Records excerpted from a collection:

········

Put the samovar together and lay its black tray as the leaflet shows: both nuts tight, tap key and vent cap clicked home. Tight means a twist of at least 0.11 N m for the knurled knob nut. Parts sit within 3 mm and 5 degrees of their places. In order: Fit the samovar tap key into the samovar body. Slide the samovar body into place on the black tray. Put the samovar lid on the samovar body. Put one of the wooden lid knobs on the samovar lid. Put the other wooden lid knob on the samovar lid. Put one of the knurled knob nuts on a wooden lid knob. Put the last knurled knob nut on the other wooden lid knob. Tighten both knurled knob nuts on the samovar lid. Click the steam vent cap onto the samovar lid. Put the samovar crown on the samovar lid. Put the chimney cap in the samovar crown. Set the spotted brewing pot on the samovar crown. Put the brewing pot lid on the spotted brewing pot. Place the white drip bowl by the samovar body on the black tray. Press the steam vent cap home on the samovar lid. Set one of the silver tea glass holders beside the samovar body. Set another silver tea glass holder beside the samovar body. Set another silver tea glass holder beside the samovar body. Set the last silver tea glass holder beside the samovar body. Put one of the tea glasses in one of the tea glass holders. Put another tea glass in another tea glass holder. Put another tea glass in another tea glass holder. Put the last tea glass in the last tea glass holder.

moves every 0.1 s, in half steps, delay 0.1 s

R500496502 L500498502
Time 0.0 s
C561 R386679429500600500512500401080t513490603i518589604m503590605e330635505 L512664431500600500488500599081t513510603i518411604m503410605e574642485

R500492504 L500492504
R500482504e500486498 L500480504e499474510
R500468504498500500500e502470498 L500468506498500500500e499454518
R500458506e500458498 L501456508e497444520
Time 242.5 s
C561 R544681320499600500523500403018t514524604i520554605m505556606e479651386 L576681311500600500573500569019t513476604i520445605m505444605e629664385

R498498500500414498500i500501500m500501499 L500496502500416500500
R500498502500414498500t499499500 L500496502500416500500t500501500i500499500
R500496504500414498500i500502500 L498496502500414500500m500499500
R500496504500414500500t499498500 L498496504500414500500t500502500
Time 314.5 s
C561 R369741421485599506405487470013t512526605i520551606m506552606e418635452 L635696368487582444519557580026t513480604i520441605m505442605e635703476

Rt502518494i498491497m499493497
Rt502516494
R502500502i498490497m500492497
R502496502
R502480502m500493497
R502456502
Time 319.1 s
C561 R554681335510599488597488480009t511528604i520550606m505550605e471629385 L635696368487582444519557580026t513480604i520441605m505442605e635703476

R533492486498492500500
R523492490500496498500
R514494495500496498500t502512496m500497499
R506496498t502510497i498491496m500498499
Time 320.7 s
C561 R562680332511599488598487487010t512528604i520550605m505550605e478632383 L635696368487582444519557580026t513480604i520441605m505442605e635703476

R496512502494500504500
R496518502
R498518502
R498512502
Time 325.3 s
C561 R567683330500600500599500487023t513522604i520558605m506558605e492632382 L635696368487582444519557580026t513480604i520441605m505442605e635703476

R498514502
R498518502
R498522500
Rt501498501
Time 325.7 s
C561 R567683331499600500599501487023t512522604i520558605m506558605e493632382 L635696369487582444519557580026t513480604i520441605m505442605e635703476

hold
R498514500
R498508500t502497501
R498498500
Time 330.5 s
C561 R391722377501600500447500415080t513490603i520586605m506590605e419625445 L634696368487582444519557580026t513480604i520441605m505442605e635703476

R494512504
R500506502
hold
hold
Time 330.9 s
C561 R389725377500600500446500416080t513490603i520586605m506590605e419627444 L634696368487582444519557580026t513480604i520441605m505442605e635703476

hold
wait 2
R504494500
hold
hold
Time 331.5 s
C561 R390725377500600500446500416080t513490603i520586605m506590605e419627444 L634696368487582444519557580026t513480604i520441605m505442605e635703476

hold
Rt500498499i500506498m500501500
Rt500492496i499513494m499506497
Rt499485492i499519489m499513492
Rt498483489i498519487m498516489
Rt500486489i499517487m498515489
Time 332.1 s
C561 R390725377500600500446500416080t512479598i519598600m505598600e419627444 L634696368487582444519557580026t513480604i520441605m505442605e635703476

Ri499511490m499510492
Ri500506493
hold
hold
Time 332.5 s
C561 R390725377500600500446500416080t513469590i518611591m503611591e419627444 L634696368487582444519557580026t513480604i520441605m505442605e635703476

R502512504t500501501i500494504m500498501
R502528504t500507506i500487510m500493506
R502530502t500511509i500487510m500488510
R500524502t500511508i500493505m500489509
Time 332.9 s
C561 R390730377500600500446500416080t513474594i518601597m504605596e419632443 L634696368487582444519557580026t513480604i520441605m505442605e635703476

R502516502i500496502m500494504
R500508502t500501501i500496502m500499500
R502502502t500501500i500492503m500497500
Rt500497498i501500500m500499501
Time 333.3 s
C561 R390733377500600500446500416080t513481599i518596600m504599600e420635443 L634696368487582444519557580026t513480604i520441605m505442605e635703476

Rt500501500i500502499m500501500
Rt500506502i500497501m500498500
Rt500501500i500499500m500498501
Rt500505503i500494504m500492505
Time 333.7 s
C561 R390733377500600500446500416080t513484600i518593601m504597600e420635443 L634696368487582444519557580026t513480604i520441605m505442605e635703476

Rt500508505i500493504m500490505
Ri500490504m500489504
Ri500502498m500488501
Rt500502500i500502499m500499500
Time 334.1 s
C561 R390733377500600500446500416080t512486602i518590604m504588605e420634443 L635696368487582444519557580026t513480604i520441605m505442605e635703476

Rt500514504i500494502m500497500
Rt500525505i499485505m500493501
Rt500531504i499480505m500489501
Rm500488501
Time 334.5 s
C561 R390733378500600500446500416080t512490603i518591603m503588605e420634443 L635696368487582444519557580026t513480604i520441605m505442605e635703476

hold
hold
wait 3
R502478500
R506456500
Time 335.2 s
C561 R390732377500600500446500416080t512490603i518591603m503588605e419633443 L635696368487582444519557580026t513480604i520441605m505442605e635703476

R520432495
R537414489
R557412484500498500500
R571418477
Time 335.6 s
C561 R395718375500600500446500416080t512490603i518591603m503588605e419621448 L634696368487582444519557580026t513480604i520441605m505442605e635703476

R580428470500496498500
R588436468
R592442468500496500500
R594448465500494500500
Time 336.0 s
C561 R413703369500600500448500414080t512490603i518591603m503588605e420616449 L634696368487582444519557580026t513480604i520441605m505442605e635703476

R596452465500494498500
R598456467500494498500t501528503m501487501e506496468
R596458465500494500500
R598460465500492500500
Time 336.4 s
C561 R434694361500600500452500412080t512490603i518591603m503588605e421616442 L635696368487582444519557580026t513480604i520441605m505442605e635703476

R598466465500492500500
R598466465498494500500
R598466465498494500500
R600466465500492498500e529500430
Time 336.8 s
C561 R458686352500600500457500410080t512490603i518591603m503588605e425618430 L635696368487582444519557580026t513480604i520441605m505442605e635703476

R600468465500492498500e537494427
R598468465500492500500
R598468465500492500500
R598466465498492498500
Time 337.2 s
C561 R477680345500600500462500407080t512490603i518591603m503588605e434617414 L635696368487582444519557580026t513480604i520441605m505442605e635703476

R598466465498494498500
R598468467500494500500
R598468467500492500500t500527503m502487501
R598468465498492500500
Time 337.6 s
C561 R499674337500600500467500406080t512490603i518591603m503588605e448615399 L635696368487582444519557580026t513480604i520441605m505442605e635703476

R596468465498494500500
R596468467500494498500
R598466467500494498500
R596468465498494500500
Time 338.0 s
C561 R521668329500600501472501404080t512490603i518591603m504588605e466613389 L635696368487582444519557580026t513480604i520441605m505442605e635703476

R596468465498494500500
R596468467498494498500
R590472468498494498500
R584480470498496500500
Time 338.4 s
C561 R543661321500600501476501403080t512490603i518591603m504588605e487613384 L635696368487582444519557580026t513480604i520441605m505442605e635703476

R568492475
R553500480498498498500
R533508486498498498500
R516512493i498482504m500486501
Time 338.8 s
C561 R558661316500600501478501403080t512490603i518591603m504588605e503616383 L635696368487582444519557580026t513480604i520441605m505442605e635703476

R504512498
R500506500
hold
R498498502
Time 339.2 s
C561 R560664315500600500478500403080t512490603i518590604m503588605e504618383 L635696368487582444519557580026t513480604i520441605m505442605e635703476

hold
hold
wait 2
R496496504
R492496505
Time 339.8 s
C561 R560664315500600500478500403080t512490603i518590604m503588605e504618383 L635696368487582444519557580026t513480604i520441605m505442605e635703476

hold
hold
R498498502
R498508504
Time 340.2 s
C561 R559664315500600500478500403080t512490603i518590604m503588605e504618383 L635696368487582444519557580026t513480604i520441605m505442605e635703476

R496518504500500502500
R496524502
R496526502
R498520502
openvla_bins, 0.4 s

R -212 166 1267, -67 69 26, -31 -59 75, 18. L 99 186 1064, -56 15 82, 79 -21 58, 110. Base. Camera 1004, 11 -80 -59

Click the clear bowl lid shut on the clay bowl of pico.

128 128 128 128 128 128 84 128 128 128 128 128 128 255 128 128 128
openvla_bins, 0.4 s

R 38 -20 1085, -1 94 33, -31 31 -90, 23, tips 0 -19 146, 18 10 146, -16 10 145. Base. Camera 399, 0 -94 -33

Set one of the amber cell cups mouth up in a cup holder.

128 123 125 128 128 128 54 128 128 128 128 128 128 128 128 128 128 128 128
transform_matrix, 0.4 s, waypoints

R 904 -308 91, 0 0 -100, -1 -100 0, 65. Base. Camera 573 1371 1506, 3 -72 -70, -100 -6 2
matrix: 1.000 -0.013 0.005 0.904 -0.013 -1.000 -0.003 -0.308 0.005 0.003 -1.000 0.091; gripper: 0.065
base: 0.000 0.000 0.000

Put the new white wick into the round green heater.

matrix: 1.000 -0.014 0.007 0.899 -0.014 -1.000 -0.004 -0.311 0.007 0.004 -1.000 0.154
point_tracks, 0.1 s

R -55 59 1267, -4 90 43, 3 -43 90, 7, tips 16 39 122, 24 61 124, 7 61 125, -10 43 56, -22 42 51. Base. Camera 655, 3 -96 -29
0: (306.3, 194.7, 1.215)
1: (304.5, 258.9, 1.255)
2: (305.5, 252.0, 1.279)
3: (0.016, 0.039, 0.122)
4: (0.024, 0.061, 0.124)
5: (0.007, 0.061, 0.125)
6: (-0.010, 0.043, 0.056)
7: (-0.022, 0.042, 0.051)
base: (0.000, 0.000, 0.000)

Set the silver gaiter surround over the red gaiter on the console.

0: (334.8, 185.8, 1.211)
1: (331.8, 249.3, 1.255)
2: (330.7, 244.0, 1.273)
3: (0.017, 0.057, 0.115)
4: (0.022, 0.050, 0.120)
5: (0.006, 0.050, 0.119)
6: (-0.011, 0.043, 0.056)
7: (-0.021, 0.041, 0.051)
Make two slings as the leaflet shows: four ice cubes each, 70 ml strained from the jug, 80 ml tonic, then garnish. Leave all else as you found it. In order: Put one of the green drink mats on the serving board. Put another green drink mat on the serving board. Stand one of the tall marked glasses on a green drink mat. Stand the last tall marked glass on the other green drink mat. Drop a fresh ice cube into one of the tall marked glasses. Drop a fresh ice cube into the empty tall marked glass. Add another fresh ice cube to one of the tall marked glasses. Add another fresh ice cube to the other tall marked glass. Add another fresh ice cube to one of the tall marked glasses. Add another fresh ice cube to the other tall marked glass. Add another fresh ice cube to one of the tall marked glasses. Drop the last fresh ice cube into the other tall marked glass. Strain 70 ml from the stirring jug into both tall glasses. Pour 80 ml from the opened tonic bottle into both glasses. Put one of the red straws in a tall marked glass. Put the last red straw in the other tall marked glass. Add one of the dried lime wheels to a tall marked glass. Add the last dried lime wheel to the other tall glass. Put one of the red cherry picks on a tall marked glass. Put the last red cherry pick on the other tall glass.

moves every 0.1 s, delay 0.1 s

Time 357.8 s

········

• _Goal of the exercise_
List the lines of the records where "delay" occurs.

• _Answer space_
moves every 0.1 s, in half steps, delay 0.1 s
moves every 0.1 s, delay 0.1 s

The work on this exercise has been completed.